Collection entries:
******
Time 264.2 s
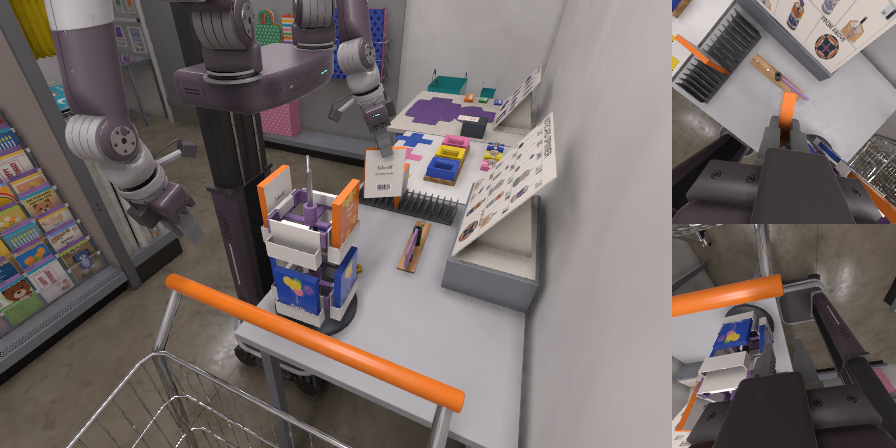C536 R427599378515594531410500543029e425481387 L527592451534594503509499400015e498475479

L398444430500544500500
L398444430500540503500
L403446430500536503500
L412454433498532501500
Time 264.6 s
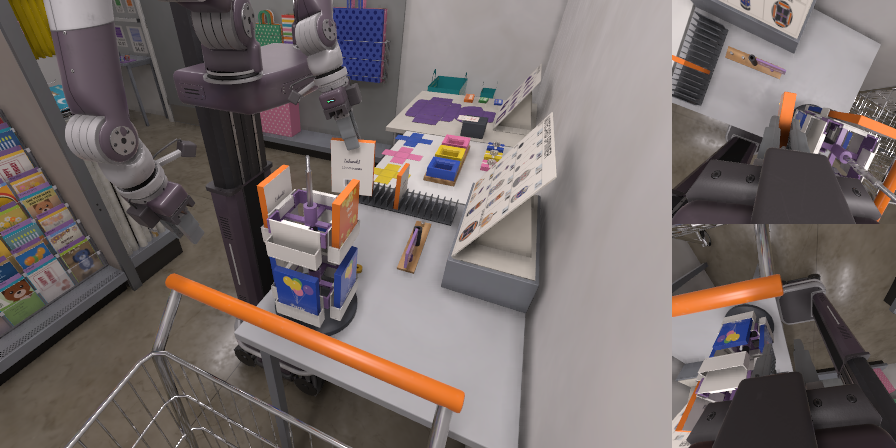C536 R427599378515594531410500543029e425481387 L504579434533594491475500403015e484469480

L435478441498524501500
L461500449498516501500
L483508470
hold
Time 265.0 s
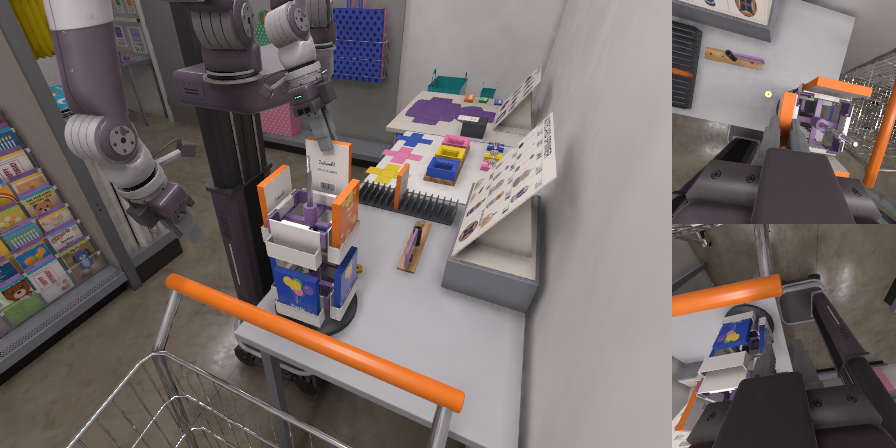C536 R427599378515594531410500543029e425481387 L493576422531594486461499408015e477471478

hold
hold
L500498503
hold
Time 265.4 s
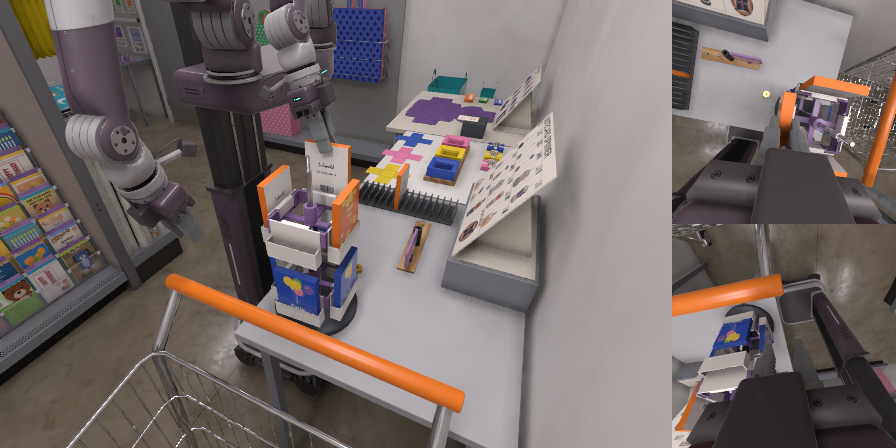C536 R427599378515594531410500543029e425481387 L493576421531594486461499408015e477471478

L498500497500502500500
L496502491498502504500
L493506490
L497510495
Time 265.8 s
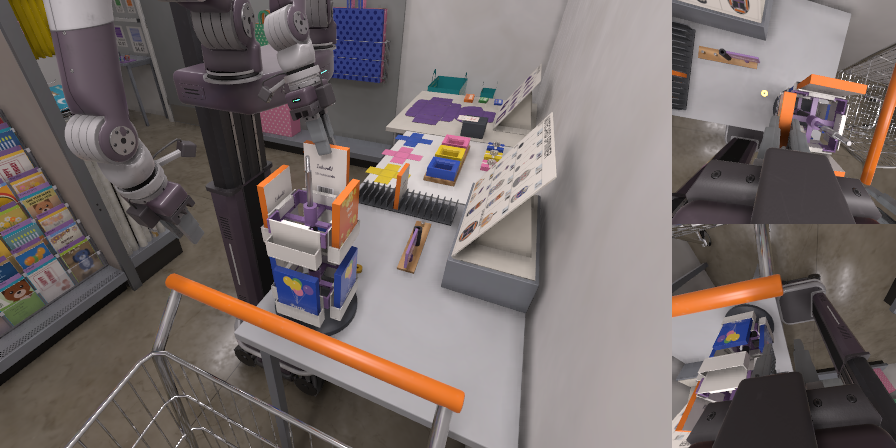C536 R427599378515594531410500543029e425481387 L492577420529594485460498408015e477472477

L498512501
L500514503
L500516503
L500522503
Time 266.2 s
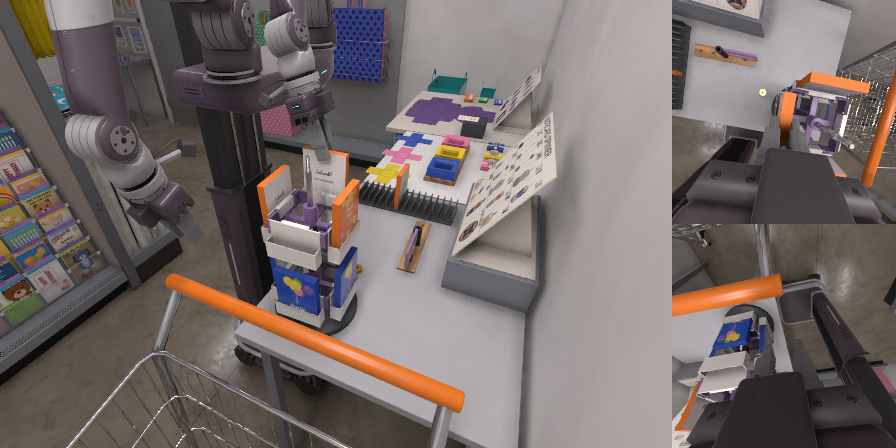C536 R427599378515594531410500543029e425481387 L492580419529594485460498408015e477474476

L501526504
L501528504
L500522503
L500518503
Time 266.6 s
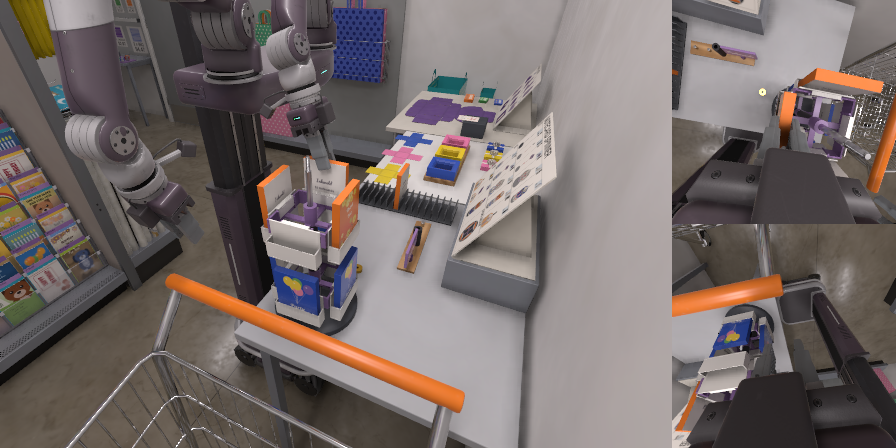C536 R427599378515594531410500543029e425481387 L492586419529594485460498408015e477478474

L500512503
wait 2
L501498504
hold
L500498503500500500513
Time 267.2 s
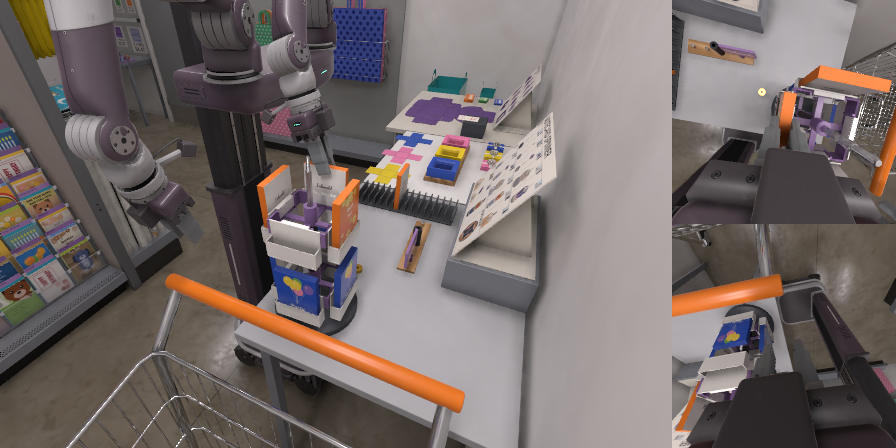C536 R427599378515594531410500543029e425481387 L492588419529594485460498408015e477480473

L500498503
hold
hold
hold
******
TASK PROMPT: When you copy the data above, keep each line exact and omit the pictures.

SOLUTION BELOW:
Time 264.2 s
C536 R427599378515594531410500543029e425481387 L527592451534594503509499400015e498475479

L398444430500544500500
L398444430500540503500
L403446430500536503500
L412454433498532501500
Time 264.6 s
C536 R427599378515594531410500543029e425481387 L504579434533594491475500403015e484469480

L435478441498524501500
L461500449498516501500
L483508470
hold
Time 265.0 s
C536 R427599378515594531410500543029e425481387 L493576422531594486461499408015e477471478

hold
hold
L500498503
hold
Time 265.4 s
C536 R427599378515594531410500543029e425481387 L493576421531594486461499408015e477471478

L498500497500502500500
L496502491498502504500
L493506490
L497510495
Time 265.8 s
C536 R427599378515594531410500543029e425481387 L492577420529594485460498408015e477472477

L498512501
L500514503
L500516503
L500522503
Time 266.2 s
C536 R427599378515594531410500543029e425481387 L492580419529594485460498408015e477474476

L501526504
L501528504
L500522503
L500518503
Time 266.6 s
C536 R427599378515594531410500543029e425481387 L492586419529594485460498408015e477478474

L500512503
wait 2
L501498504
hold
L500498503500500500513
Time 267.2 s
C536 R427599378515594531410500543029e425481387 L492588419529594485460498408015e477480473

L500498503
hold
hold
hold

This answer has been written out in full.